Bij Jan Rozenbrand bleef hij even staan.
‘Welkom bij ons slotakkoord.’
Fred Prins hield zijn glas omhoog.
‘Voor welk karretje heb je ons nu weer gespannen?’ De Cock grijnsde.
‘De naam van dat karretje,’ sprak hij bitter, ‘is onveranderd. Het is verwonderlijk dat er nog mensen zijn zoals wij… die dat karretje willen trekken. Bijna niemand gelooft er meer in.’ Mevrouw De Cock keek hem bestraffend aan.
‘Jurrian,’ sprak ze strak, ‘blijf positief.’
De Cock knikte gedwee.
‘Het karretje der gerechtigheid.’ De oude rechercheur grinnikte. ‘Het gammele vehikel rijdt nog.’
Appie Keizer wuifde geïrriteerd.
‘Geen gezeur… het verhaal.’
De Cock leunde in zijn fauteuil achterover.
‘Het begint bij Fredericus Gerardus van der Graft.’
Appie Keizer grinnikte.
‘Wie is dat?’
‘De grootvader van de man die meende dat vier mannen niet meer het recht hadden om te leven.’
Vledder fronste zijn wenkbrauwen.
‘Vier?’
De Cock knikte.
‘Alle leden van het vierspan.’
Appie Keizer appelleerde opnieuw.
‘Terug naar Fredericus Gerardus van der Graft.’
De Cock knikte.
‘De grootvader van Cornelis was een avontuurlijke vent. Nadat hij enige jaren matroos op de wilde vaart was, belandde hij in Egypte en sloot zich in het begin van de jaren twintig aan bij de groep mannen die de archeologen Lord Carnarvon en Howard Carter behulpzaam waren bij het vinden van het graf van Toetanchamon in het Dal der Koningen op de westelijke Nijloever.
Toen dat graf werd gevonden, raakte iedereen gebiologeerd door de mummie met zijn gouden portretmasker, de gouden doodkist waarin hij lag, ingelegd met halfedelstenen, faience[7] en gekleurd glas. Ieders belangstelling ging uit naar de ware kunstschatten in de grafgewelven.
Zo niet Fredericus Gerardus van der Graft. Hij vond overal van die kleine onooglijke beeldjes, waarvoor niemand enige interesse had.’

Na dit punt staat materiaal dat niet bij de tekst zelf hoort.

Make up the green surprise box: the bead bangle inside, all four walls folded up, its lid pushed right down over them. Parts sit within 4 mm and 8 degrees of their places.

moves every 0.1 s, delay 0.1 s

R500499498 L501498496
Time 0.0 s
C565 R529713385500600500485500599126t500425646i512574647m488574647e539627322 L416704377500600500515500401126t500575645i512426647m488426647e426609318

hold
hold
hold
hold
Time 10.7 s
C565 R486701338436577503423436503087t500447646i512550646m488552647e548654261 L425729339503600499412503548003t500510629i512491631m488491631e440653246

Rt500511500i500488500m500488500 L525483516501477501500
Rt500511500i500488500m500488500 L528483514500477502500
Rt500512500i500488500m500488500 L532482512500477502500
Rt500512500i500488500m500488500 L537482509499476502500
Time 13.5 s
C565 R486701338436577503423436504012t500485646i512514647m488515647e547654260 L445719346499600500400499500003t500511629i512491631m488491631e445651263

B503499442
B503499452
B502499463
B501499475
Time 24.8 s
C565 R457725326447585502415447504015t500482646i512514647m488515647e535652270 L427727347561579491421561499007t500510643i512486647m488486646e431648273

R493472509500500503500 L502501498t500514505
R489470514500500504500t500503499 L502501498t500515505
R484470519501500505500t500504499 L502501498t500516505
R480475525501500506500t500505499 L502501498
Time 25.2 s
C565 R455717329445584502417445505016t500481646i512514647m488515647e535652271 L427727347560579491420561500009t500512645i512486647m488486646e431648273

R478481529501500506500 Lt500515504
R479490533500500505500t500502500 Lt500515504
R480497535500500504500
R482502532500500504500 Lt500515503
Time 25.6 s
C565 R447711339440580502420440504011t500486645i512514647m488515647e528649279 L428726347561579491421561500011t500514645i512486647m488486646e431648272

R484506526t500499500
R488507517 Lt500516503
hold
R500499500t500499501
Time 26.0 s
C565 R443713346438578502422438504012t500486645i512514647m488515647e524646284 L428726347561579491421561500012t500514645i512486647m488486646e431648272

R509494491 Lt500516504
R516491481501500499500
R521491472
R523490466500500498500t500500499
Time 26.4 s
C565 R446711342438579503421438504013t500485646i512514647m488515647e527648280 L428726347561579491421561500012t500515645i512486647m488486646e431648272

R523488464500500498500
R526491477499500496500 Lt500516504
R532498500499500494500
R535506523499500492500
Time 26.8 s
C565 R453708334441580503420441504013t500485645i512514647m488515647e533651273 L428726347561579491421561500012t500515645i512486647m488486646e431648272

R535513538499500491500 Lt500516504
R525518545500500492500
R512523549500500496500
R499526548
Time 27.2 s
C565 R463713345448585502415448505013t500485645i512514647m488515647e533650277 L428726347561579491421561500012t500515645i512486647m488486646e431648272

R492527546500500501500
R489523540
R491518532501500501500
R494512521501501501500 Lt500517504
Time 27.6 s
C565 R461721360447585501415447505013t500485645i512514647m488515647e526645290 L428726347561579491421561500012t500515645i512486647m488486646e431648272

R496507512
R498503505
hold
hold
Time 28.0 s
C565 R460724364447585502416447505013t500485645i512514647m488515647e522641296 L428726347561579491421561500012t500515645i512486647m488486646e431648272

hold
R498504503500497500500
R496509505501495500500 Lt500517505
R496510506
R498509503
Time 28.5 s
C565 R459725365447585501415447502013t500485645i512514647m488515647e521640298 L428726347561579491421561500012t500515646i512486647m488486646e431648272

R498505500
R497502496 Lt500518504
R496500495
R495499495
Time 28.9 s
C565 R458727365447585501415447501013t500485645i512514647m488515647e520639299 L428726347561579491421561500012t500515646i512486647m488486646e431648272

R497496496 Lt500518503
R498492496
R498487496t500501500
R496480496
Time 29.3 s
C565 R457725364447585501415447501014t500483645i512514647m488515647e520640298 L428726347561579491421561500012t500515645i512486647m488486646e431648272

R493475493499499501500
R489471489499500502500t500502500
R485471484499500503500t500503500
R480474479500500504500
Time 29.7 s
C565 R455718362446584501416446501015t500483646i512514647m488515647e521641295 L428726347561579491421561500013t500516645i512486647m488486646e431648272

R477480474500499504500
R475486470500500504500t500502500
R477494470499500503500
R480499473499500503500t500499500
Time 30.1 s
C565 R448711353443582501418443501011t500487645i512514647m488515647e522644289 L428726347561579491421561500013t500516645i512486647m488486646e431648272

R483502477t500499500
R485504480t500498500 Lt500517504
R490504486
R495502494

De ogen van Vledder lichtten op.
‘Oesjebti’s.’
De Cock knikte. Hij gebaarde naar Appie Keizer, Fred Prins en Jan Rozenbrand.
‘Ik leg jullie later wel uit wat dat voor beeldjes zijn.’
Hij nam een slok van zijn cognac.
‘Hoe Fredericus Gerardus van der Graft kans heeft gezien om een kist vol van deze oesjebti’s naar Nederland te smokkelen, zal wel altijd een raadsel blijven. Vermoedelijk is hij daarbij geholpen door matrozen van de wilde vaart, die hij van vroeger kende.’
De Cock zweeg even.
‘De prelude.’
Appie Keizer keek hem niet-begrijpend aan.
‘Prelude?’
De Cock knikte.
‘Het voorspel van hetgeen later volgde. De kist met oesjebti’s verdween naar de stoffige zolder van zijn huis in Culemborg. Fredericus Gerardus van der Graft kwam tijdens een pleziertocht over de Zuiderzee om het leven. Hij viel op onverklaarbare wijze overboord en verdronk.’
Vledder slikte.
‘De vloek.’
De Cock reageerde niet.
‘De kist met de onooglijke oesjebti’s, inmiddels gestegen tot een onschatbare waarde, werd tientallen jaren later min of meer bij toeval gevonden door zijn kleinzoon Cornelis van der Graft, die het huis in Culemborg van zijn grootvader had geërfd. De jongeman kende de waarde van zijn vondst niet. Hij maakte een van de beeldjes schoon, reisde ermee naar Amsterdam en liet het zien aan de antiquair Arthur van Wateringen.’
Fred Prins knikte.
‘En die zag wel de waarde van het beeldje in.’
De Cock zuchtte.
‘Arthur van Wateringen speelde het spelletje dat hij en zijn vierspan al jaren speelden. Hij stuurde Van der Graft met het beeldje naar Adriaan Goederijke en die verwees hem naar de Egyptische expert Eduard Harfsen, die op zijn beurt Louis Bovenkerk inschakelde. En allen, ingelicht door Arthur van Wateringen, verklaarden glashard dat het beeldje geen enkele waarde vertegenwoordigde en dat dus de hele kist met oesjebti’s, die hij op de zolder van zijn oude grootvader had gevonden, waardeloos was. Uiteindelijk toonde Arthur van Wateringen zich bereid om de kist met stoffige oesjebti’s voor een luttel bedrag van Van der Graft te kopen.’ Appie Keizer snoof.
‘Schoften.’
De Cock knikte.
‘Maar dat wist Cornelis van der Graft niet. Dat ontdekte hij later.’
‘Hoe?’
‘De jongeman kreeg door zijn kortstondige connectie met genoemde antiquairs interesse voor antiek, bekwaamde zich daarin en werd veilingmeester bij veilinghuis De Hoop aan het Karthuizersplantsoen.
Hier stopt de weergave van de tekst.